We have been busy for the past few months: buying a new home, prepping our home to sell, putting it on the market, and finally moving! The new kitchen has a great layout, but I have been dreaming of a kitchen with white cabinets for years – so before we moved in, I jumped at the chance do a simple kitchen makeover with painted cabinets.
I considered doing the work myself (for about 3 seconds) but quickly realized that I would have been in over my head. After doing a little research, I discovered that in order for the new paint to adhere to the cabinets properly, they needed to be sanded down first, inside and out, not exactly something I had time for while I was packing and playing chauffeur to my two kids. So, we hired our favorite “sort-of” contractor to do the job, and even with his on-again-off-again crew of 3 men, the entire project still took almost two weeks.

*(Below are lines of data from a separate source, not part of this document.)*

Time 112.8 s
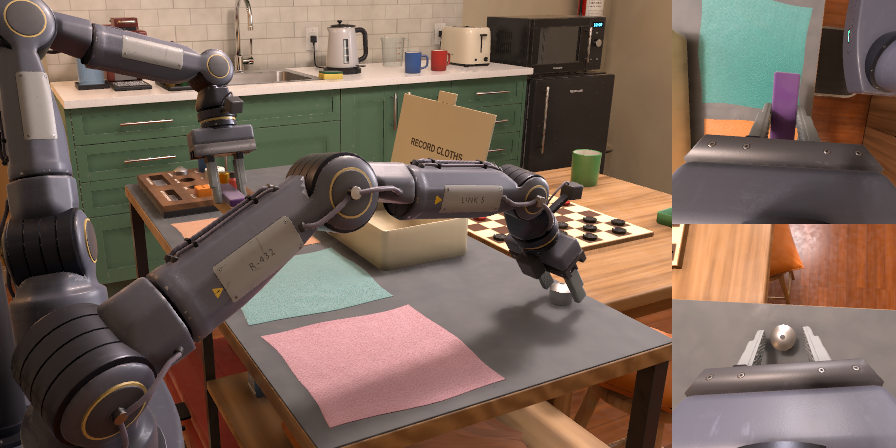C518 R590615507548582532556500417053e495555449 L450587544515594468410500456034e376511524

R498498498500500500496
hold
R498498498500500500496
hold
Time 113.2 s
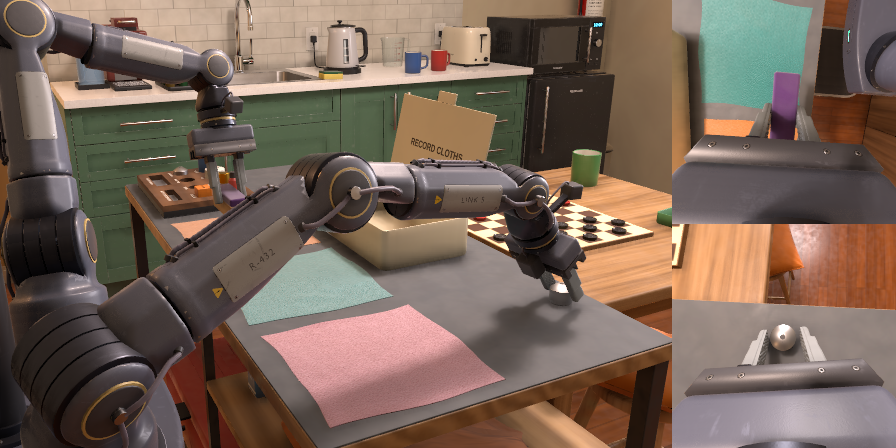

The first week, we were were still sleeping at the old house, packing and keeping clear of the mess in the new one. During this time, they sealed off the kitchen with plastic sheets and sanded, sanded, sanded, and sanded. When we moved in, they still had almost a week’s worth of painting to do, so the kitchen was off limits. Fortunately, we have a big laundry room with a utility sink and a small refrigerator, so that functioned as our temporary kitchen.
Painted Cabinets: What Type of Paint to Use?
Until recently, painters always used oil-based paint in kitchens. It’s easy to wipe down, is durable and lasts a very long time. But lately, stores have stopped selling that type of paint in gallon sized cans and only sell pints. Maybe that’s because clean up is difficult, the fumes are nasty and it tends to make painters get dizzy. If we ignored the toxicity in favor of durability, the cost of the paint would have put a crimp in the budget for this project. Fortunately, improvements have been made on latex paints, making them go on almost as smoothly as oil, yet they clean up with just soap and water (bye-bye paint thinner!). They also tend to be low VOC, which means that they don’t release solvents into the air as they dry (aka. less stinky and toxic!) Latex paints take a few days to cure before they are durable, which added to our wait time of using the kitchen after the painting was completed, but the availability, low-toxicity and cost savings were worth it.
Before we were able to touch any of the cabinets, my kids would sometimes find me standing in the middle of the kitchen, daydreaming about flow and where each item should belong. By the time I was allowed into the freshly painted kitchen, the rest of the house was unpacked. All of the contents of the kitchen were temporarily housed on and under the dining room table, eagerly awaiting their new digs. Moving in to the kitchen was easier than I thought, since I had been mulling over where to put things for days.
After teaching cooking classes in so many other people’s kitchens, I have finally figured out what type of flow works for me. When the lighting is better, I’ll take photos of the whole kitchen and give you a virtual tour, explaining why I put items where I did. I’ll even show you the biggest problem area of the kitchen and what I plan to do about it.